Institutional repositories are digital collections that manage and disseminate scholarly materials created by an institution and its members. They address two strategic issues facing academic institutions: they provide a central component for reforming scholarly communications and they serve as tangible indicators of an institution's quality and activities, thus increasing its visibility, prestige, and public value.
In recent years, more and more academic libraries have started to construct institutional repositories. In 2005, NII started a collaborative project with 19 university libraries aiming at deployment and coordination of institutional repositories in Japan. By using the Open Archives Initiative Protocol for Metadata Harvesting (OAI-PMH), NII will harvest metadata from institutional repositories and develop a centralized metadata repository, for which it intends to offer various value-added services to the scholarly community. Other roles that NII will assume in this initiative include conducting activities to aid the formation of an institutional repository community and providing technical support and advocacy services.

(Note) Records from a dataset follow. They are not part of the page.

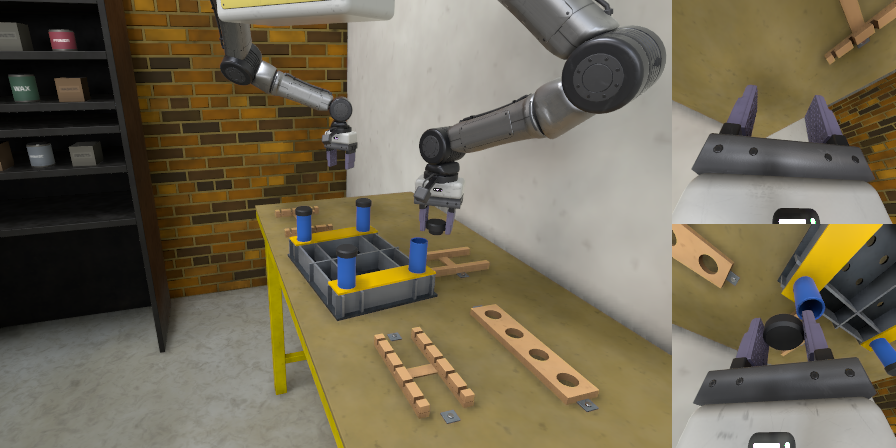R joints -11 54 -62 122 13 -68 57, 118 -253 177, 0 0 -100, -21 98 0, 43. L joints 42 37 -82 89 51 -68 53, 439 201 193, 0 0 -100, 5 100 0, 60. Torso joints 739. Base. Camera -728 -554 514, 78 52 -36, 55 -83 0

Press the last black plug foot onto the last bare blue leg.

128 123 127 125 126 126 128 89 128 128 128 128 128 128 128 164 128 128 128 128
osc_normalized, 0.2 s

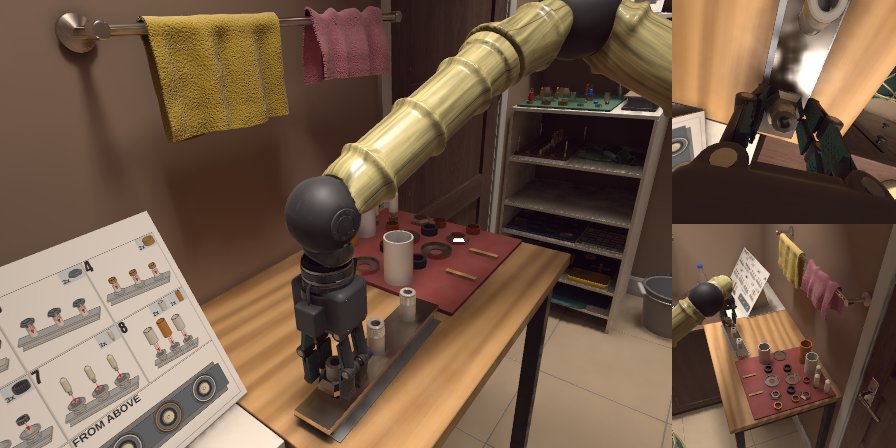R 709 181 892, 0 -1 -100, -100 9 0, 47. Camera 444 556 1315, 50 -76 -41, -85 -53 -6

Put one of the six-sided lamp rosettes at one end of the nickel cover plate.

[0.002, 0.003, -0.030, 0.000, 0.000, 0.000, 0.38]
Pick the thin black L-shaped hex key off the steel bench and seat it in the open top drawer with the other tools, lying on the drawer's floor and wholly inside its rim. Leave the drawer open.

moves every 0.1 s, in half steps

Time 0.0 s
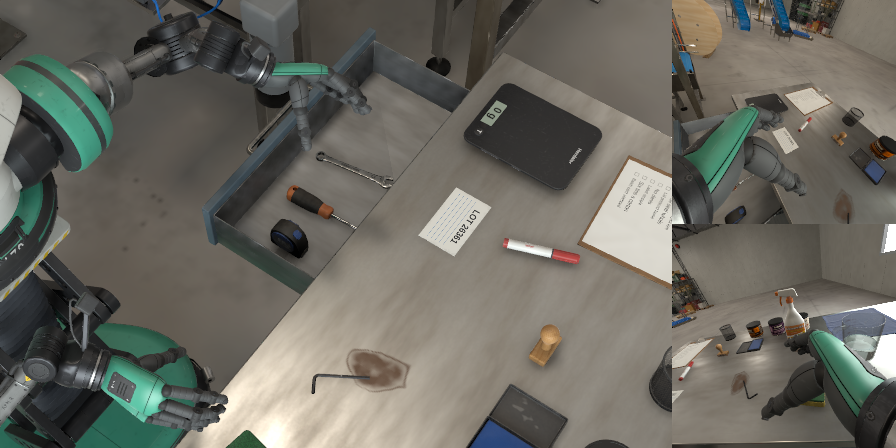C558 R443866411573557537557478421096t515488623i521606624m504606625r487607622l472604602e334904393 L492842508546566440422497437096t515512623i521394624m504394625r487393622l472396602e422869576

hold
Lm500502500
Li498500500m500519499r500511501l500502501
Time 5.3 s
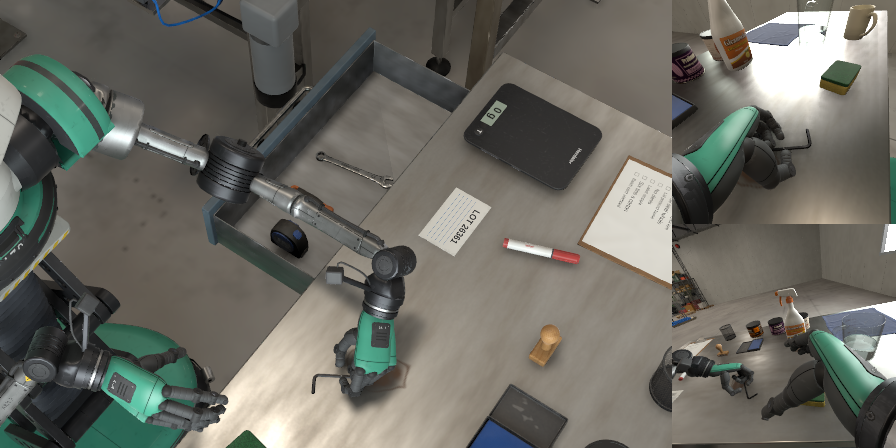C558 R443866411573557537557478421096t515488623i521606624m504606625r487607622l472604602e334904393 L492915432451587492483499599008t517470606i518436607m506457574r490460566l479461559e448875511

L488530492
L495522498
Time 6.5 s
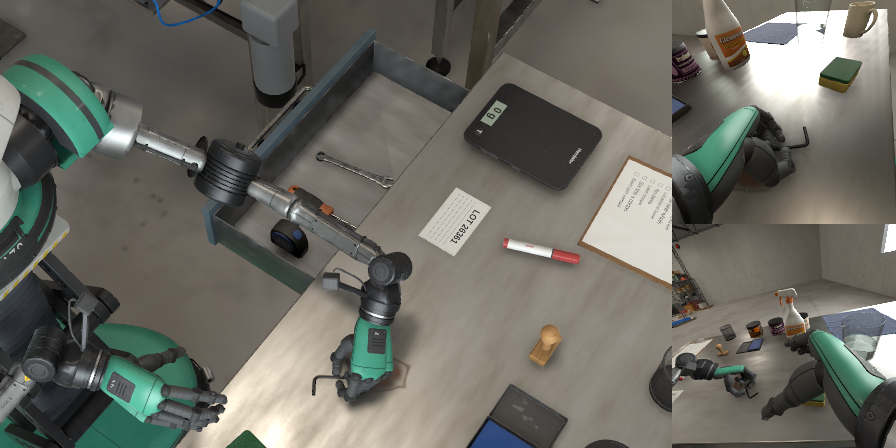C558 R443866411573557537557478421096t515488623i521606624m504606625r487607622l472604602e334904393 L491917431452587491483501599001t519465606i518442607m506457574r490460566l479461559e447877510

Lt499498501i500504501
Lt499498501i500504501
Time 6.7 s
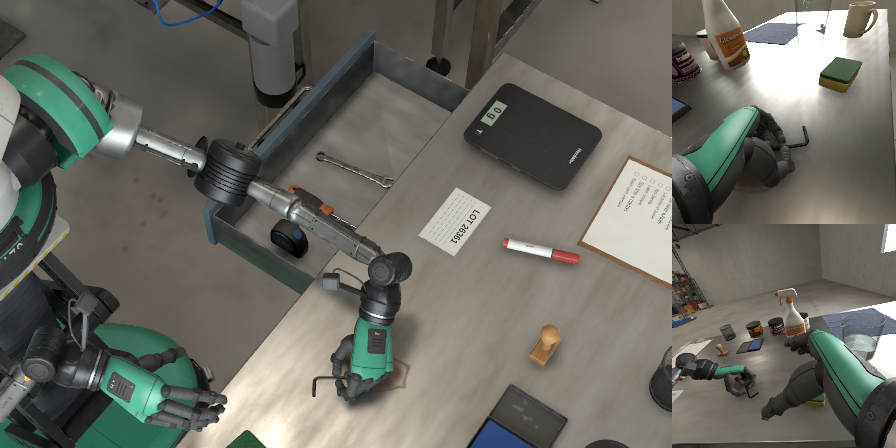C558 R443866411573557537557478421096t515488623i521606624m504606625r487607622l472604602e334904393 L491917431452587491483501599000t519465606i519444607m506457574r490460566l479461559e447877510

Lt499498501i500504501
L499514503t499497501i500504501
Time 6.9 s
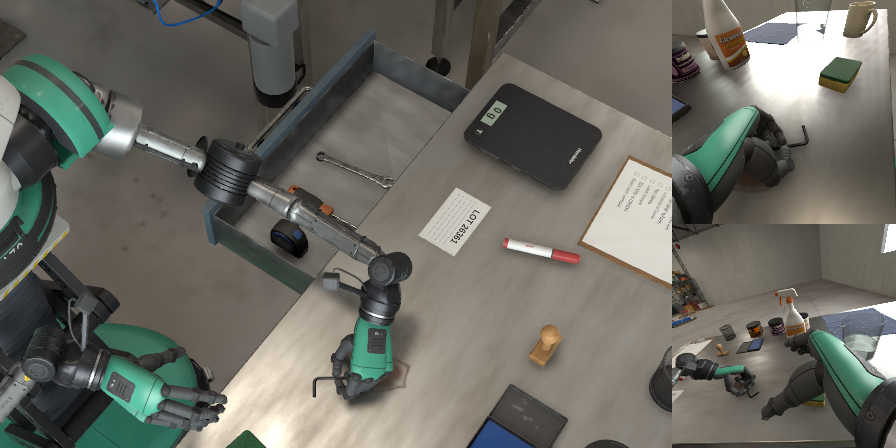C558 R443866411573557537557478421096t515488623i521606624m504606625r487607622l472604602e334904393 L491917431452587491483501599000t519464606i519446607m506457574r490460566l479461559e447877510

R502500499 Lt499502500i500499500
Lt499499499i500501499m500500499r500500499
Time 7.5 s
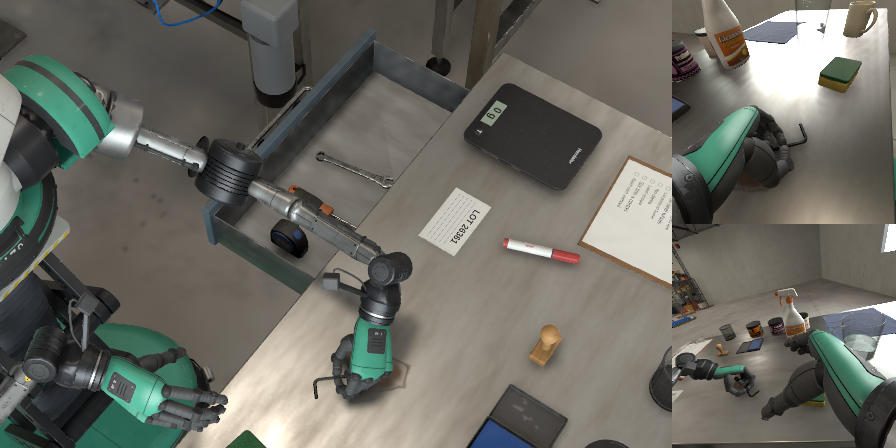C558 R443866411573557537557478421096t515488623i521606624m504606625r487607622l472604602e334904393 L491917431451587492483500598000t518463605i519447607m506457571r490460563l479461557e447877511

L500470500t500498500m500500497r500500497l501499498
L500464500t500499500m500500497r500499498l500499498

The Cyber Science Infrastructure (CSI) is the new initiative for evolving Japan's academic information infrastructure. It was launched in 2005 by NII and is supported by Japanese universities and research institutions. Its executive organization is working to elaborate the comprehensive concept behind CSI; some issues have already been addressed. For example, the detailed specification of the next-generation network will soon be settled on and will reflect the technical advice of many researchers. Procurements will begin in April 2006 and deployment will start in April 2007. Furthermore, the budget for developing the UPKI software has been partially appropriated for the fiscal year 2006. The progress of the CSI initiative will be reported in various research papers as well as on our web site.